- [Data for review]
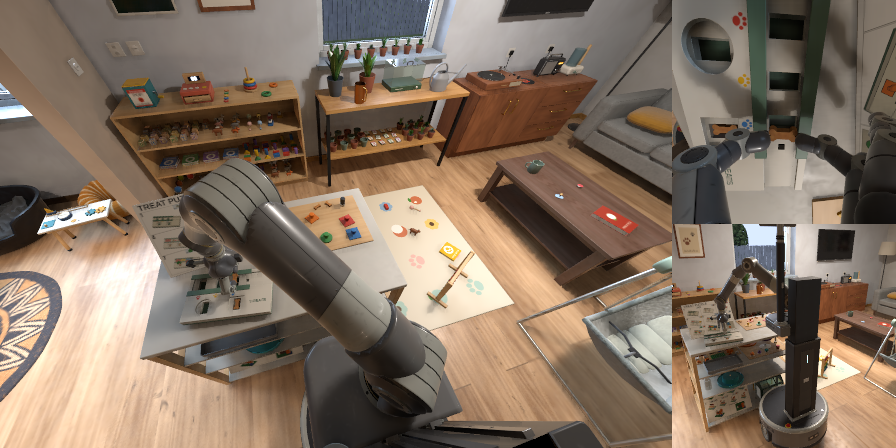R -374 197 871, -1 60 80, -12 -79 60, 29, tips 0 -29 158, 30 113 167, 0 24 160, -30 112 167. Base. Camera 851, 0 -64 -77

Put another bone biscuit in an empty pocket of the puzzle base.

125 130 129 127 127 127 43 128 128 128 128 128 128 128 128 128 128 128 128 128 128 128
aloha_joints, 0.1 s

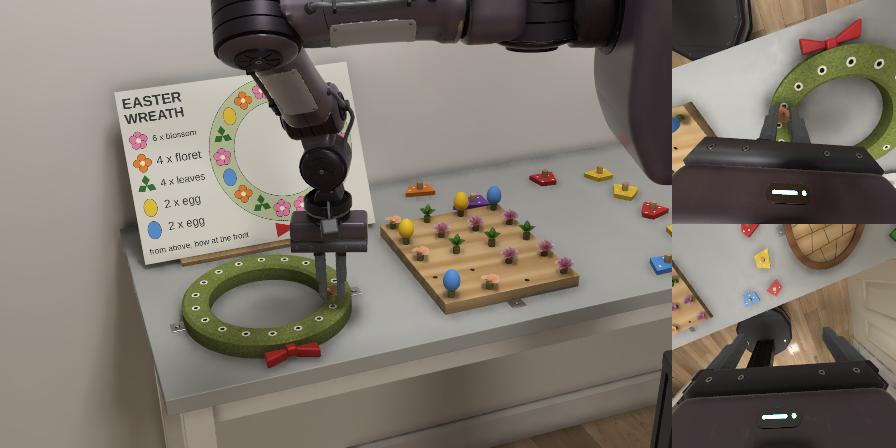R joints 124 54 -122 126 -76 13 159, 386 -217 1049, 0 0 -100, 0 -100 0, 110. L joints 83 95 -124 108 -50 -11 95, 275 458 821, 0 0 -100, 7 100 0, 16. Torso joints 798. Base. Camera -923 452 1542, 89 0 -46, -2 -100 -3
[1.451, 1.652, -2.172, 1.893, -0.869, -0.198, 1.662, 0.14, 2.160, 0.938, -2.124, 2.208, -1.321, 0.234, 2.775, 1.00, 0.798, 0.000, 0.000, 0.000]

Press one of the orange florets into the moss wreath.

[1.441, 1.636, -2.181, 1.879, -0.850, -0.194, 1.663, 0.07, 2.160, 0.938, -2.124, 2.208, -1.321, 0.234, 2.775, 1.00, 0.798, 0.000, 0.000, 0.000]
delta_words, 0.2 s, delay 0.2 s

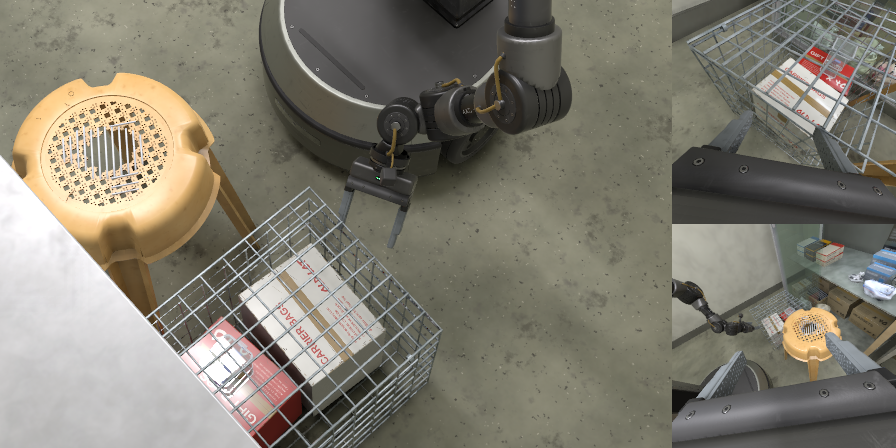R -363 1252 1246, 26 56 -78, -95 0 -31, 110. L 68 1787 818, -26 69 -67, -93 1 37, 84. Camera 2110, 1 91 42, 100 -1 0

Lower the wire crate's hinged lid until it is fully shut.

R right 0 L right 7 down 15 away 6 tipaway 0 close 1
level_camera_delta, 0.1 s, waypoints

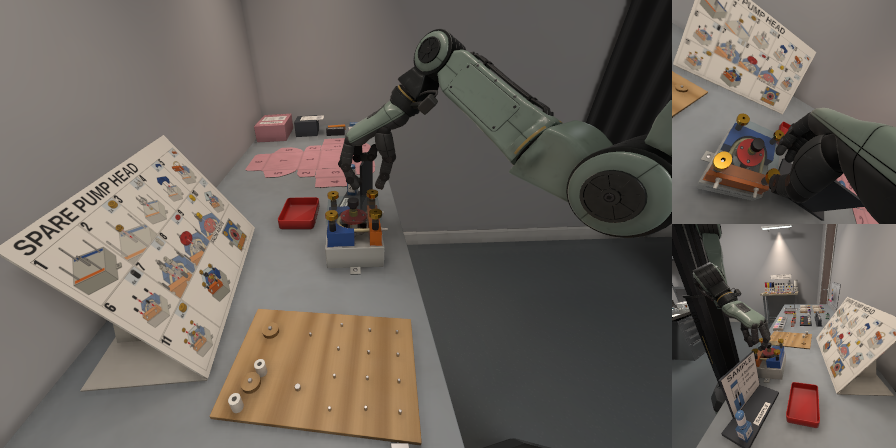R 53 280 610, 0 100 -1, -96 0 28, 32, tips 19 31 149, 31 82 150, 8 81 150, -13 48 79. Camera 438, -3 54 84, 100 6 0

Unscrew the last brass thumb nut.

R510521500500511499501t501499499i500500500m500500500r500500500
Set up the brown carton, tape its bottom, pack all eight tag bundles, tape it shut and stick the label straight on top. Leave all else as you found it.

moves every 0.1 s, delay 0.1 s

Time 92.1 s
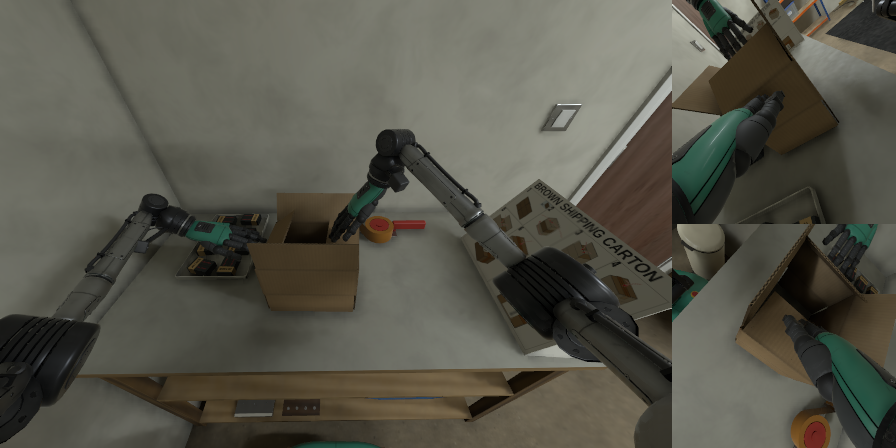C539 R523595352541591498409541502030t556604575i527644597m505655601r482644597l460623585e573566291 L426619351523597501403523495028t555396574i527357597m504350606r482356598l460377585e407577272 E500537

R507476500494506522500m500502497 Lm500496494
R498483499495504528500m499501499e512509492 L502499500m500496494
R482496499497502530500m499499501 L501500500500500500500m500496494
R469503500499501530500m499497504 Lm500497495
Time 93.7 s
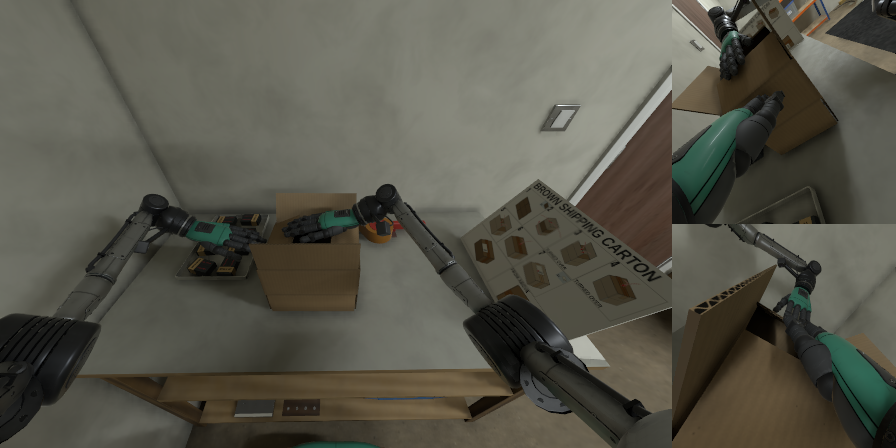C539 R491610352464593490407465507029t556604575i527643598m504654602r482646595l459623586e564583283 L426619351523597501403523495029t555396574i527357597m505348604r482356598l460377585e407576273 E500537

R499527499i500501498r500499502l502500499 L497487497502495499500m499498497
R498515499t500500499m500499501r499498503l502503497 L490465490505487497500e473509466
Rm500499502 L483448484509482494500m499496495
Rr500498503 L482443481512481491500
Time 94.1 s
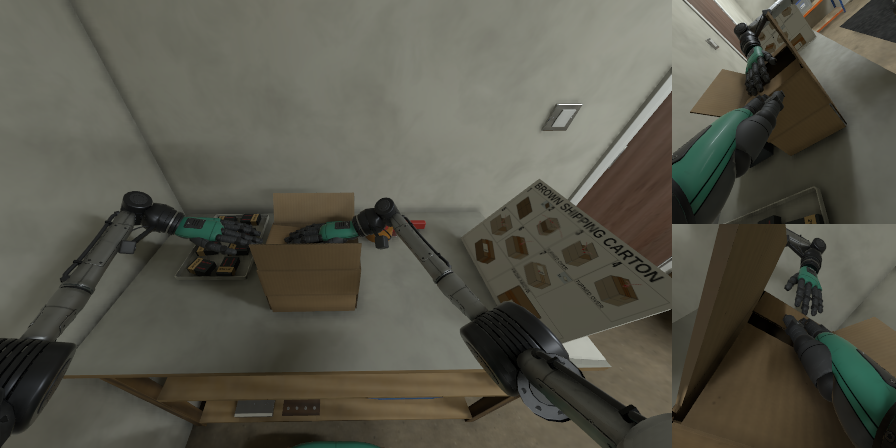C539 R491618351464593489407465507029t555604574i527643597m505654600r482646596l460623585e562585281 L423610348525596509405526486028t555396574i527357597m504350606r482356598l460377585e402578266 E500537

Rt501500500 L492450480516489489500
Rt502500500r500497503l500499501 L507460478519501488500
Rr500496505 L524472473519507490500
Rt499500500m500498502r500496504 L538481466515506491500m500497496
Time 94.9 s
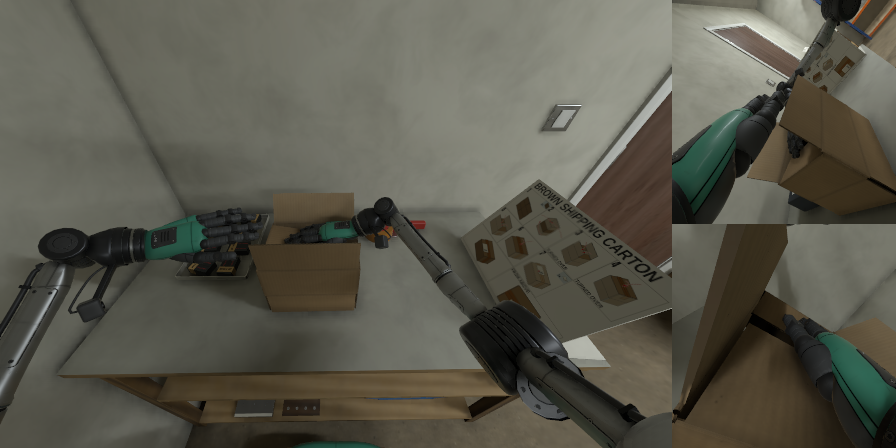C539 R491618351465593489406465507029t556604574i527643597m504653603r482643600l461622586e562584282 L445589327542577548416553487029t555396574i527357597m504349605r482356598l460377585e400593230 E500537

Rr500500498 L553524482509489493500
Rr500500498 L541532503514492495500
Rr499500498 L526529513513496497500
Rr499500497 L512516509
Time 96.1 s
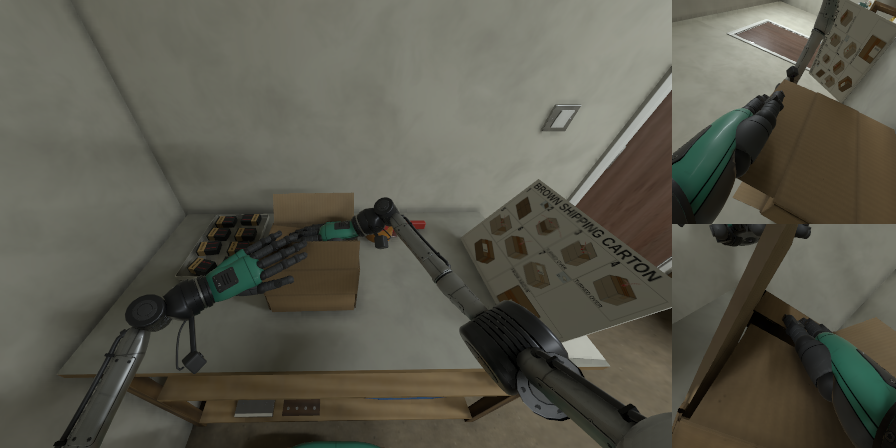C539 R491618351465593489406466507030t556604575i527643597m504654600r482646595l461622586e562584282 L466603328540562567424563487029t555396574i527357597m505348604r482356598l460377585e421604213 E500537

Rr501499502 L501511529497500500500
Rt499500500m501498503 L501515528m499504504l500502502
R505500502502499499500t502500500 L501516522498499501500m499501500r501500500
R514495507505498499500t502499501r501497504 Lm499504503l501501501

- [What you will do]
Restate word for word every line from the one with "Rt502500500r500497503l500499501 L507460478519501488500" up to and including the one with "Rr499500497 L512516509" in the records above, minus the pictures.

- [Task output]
Rt502500500r500497503l500499501 L507460478519501488500
Rr500496505 L524472473519507490500
Rt499500500m500498502r500496504 L538481466515506491500m500497496
Time 94.9 s
C539 R491618351465593489406465507029t556604574i527643597m504653603r482643600l461622586e562584282 L445589327542577548416553487029t555396574i527357597m504349605r482356598l460377585e400593230 E500537

Rr500500498 L553524482509489493500
Rr500500498 L541532503514492495500
Rr499500498 L526529513513496497500
Rr499500497 L512516509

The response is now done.